After using the system in that area, the customer decided to apply it in a completely different location and I am sure, you can now see the problem clearly. Even though our system delivered better results than the old one – they were still worse than desired. And that was expected since the system wasn’t designed to adapt to different locations.
In our case, we had to launch a separate project to update the system so that it matched the project requirements.
This could have been avoided by providing all of the available input data at the start of the project.
A small amount of data provided on specific examples
Even with a high amount of available data samples, it is almost impossible to get a quality ML model if little is known about the samples.
The general solution is the same – get more data! The more the better.
Sometimes the problem can be solved by splitting the initial task into several smaller subtasks. But if that’s not an option, shifting the focus to another area and changing the project’s goal can work.
We encountered this issue during a project for Wholesale Flights, an American boutique travel agency specializing in business and first-class airfare.
The company’s ticket-purchasing model was clear and straightforward. After browsing the web site, a potential client leaves a request. The travel manager calls him back, picks the most suitable flight options, offers related services, and seals the deal.
The business had been performing extremely well, and the sales system worked effectively until a problem arose. With the growth of the client base, managers could not keep up with the number of requests and process them on time. Conversions stopped increasing and the company risked losing customer loyalty and trust.
The initial goal was to find requests where clients were most likely to buy tickets. This turned out to be an unrealistic goal. The available data contained only a request time, country and city of departure and arrival, type and class of flight. There was absolutely no information about clients.
So, we suggested turning our attention to another area: predicting the probability of what customers are most likely to immediately pick up the phone.
Using this criterion we ranked the leads.
The system, based on Microsoft Azure and cloud computing capabilities, put the promising requests on top of the queue and assigned them to the managers most likely to close the deal.

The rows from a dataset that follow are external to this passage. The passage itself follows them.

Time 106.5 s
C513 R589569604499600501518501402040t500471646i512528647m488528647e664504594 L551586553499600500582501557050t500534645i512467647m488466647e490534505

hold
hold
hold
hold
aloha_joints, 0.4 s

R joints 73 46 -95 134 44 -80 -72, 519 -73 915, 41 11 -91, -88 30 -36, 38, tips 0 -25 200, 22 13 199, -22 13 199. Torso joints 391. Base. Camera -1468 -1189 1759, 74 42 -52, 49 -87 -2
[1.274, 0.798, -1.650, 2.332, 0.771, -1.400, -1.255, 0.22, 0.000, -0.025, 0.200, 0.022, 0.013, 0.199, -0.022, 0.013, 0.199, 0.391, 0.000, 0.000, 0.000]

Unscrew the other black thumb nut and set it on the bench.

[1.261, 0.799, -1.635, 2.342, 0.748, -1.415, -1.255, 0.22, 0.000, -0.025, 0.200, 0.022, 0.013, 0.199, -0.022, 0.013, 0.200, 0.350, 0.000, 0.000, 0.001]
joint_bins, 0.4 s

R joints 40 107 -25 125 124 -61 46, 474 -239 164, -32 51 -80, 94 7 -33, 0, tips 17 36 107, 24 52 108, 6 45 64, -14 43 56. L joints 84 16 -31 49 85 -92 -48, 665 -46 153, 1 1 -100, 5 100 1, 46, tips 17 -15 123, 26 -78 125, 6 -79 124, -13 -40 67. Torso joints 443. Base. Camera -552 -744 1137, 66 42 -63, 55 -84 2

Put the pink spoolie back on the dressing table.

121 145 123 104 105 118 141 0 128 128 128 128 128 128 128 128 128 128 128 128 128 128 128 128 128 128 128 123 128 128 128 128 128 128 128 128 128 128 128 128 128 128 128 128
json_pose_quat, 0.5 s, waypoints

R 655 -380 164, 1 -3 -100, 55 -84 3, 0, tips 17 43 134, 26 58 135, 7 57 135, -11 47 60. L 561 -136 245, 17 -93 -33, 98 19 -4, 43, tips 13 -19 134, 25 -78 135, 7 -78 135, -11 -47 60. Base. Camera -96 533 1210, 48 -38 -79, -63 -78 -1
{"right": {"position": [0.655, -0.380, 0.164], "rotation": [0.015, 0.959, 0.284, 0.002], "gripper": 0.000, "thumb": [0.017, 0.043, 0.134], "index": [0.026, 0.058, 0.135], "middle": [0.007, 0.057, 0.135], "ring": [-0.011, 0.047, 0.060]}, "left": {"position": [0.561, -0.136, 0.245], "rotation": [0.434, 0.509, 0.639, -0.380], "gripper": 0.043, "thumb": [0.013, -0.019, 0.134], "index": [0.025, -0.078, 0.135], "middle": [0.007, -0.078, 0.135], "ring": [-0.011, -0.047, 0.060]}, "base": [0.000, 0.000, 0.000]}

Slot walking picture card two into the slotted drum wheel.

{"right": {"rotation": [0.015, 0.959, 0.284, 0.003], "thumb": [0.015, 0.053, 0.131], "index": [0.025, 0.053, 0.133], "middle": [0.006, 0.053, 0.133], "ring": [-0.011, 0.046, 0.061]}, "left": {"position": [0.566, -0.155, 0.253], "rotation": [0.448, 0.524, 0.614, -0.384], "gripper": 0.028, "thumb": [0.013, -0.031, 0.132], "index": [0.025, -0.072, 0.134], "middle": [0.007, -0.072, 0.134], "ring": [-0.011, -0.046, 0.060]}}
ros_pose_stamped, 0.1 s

In only half a year, this solution helped decrease the lead processing time by 3 times, and sales went up by 17% – three times more than the clients’ expectations.
Missing or unreliable labeling
Machine Learning is about teaching the algorithms by “feeding” them the correct answers. So, data must be labeled – sort of marked with “this is correct”.
Businesses tend to shift the task of generating labels to their tech partners. But ultimately it would be much less costly to allocate in-house experts and solve the problem jointly with the developer. The same approach is best when dealing with errors in labeling.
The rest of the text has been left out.